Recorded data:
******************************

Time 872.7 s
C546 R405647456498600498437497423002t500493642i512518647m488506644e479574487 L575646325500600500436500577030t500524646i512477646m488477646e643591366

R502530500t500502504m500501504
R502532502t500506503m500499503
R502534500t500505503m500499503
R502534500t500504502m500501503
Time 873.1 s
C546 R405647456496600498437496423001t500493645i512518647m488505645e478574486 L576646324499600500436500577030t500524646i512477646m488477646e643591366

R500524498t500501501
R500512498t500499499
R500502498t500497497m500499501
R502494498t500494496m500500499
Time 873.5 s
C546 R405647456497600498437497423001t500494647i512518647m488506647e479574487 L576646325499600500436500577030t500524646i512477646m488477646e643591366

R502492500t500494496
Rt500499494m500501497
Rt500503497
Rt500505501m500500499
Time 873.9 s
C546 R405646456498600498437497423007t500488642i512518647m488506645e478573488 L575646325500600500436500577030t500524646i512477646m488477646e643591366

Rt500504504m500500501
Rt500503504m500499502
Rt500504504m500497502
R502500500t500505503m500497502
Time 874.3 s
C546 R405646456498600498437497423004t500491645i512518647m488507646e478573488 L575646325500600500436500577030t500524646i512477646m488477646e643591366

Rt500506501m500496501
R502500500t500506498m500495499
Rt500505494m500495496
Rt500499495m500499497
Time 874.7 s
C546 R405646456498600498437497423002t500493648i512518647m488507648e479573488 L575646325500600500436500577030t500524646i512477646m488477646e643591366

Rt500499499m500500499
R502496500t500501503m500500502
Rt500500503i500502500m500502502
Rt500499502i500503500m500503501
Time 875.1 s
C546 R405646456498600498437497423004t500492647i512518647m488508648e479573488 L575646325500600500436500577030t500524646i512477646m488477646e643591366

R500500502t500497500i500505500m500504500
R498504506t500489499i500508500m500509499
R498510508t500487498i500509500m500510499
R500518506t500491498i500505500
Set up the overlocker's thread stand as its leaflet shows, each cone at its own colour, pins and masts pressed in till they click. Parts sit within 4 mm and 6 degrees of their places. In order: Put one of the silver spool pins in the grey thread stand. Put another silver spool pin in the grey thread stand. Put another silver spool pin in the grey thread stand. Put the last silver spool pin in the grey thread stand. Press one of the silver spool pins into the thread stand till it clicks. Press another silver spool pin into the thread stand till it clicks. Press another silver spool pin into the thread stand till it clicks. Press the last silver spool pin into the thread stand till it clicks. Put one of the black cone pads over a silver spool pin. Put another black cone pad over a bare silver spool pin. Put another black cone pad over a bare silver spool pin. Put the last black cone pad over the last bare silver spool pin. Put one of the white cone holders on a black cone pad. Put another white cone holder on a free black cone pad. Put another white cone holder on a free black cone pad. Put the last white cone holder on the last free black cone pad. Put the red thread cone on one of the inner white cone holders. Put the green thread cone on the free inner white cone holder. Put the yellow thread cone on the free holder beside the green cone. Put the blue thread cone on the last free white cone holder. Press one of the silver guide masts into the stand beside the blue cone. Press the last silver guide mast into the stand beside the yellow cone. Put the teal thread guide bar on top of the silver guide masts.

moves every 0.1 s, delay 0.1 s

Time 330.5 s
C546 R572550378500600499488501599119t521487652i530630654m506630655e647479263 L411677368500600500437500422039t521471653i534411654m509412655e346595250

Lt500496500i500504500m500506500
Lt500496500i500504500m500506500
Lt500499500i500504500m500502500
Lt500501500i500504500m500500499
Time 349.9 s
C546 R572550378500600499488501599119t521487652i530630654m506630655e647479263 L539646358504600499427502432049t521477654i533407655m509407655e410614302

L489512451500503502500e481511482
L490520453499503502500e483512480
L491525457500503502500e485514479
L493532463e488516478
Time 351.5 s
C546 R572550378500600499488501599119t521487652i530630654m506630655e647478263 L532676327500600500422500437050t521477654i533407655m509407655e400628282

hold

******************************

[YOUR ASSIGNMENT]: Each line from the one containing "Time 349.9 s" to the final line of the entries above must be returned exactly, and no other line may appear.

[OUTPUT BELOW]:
Time 349.9 s
C546 R572550378500600499488501599119t521487652i530630654m506630655e647479263 L539646358504600499427502432049t521477654i533407655m509407655e410614302

L489512451500503502500e481511482
L490520453499503502500e483512480
L491525457500503502500e485514479
L493532463e488516478
Time 351.5 s
C546 R572550378500600499488501599119t521487652i530630654m506630655e647478263 L532676327500600500422500437050t521477654i533407655m509407655e400628282

hold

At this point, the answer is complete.